Memory LIMIT and REQUEST in Containers and JVM

  • Do you run a JVM inside a container on Kubernetes (or maybe OpenShift)?
  • Do you struggle with REQUEST and LIMIT parameters?
  • Do you know the impact of those parameters on your JVM?
  • Have you met OOM Killer?

Hope you will find answers to these questions in this example-based article.

How to set up JVM Heap size in a Container

There are actually 3 common ways how get configured your Heap size.

  • JVM Ergonomics - in general 1/4 of identified memory by JVM (if you don't have a very limited device, I think it is 256MB and less, where the ratio between the heap size and provided memory by OS becomes bigger .. 1/2)
  • MaxRAMPercentage specifies the Heap size by a percentage of memory identified by JVM
  • Xmx is directly provided size of the heap without any ergonomics

However, what does memory identified by JVM mean in a World of Containers?

Some time ago, JVM became Container-aware. That means that the JVM is able to recognize that it runs inside the Container and its memory and CPU is somehow limited. Based on these limitations, JVM adjusts maximum heap size to reflect the constraints.
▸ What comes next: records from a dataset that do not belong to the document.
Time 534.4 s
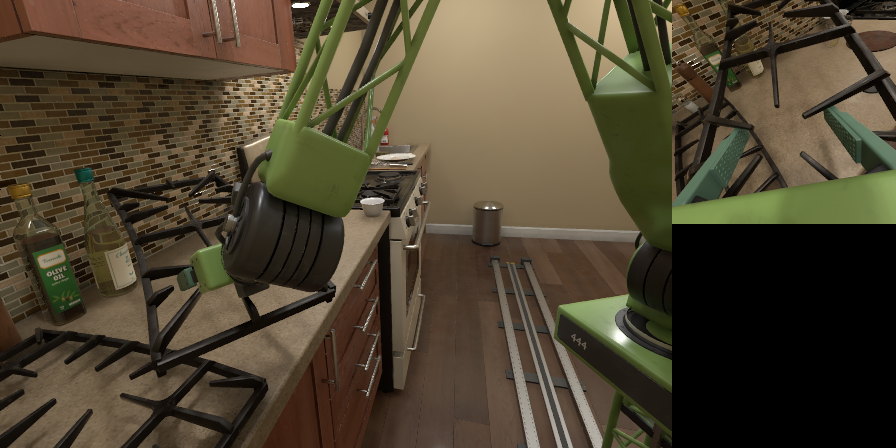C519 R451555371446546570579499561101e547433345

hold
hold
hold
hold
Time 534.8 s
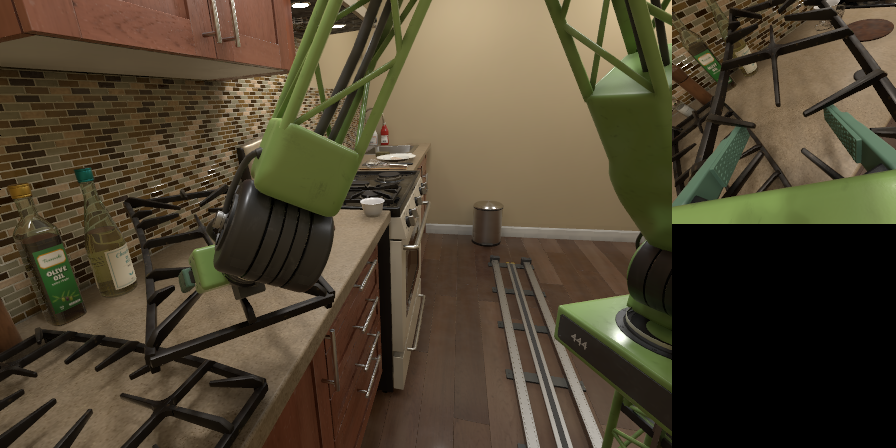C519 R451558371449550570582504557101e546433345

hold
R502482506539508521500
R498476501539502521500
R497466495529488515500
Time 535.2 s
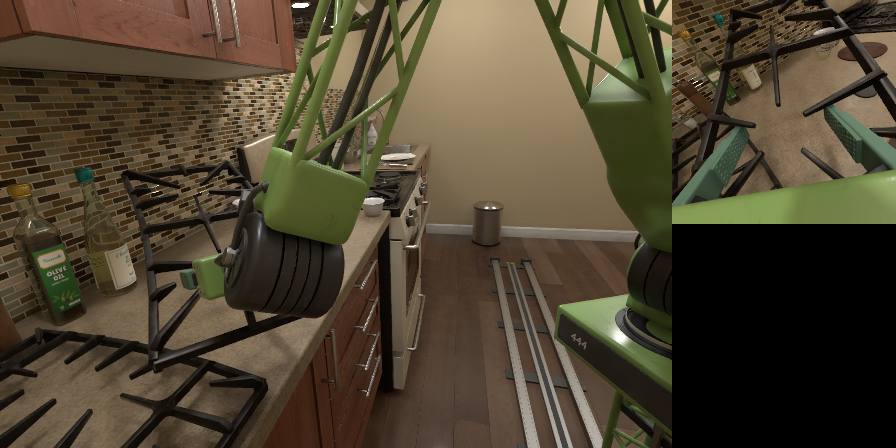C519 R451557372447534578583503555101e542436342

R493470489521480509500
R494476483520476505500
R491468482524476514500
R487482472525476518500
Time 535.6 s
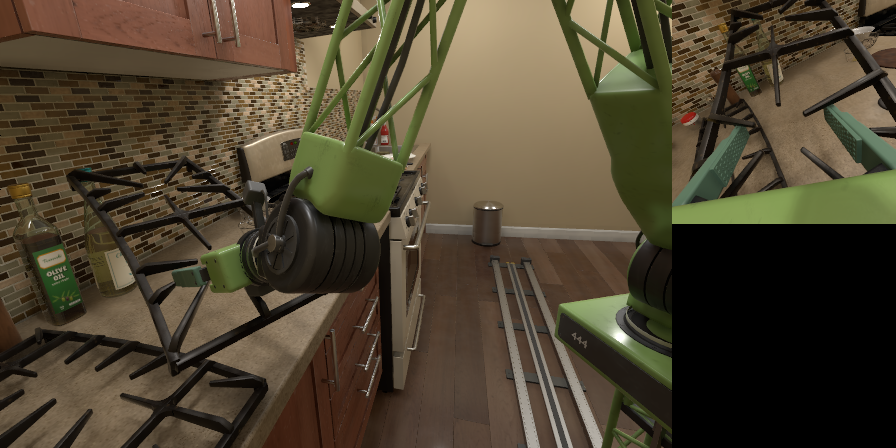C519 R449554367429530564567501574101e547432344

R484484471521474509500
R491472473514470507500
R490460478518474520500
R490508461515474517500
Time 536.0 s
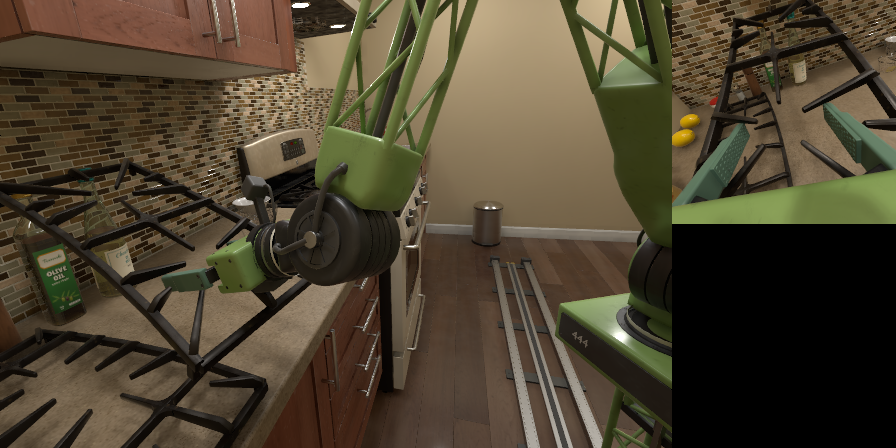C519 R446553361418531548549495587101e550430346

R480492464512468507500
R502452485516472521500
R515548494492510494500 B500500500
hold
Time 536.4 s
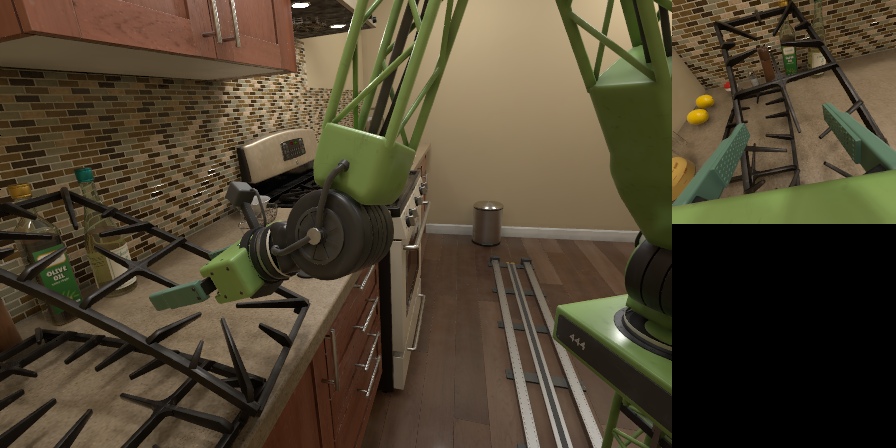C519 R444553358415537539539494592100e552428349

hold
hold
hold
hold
How can we configure the memory limit?

Let's create a simple Java program and place it into a TEMP folder

public class Blocker {
    public static void main(String[] args) throws InterruptedException {
        System.out.println("Running...");
        Thread.currentThread().join();
    }
}

You can notice below -XX:MaxHeapSize=5188354048 and it corresponds to total memory of my laptop (1/4)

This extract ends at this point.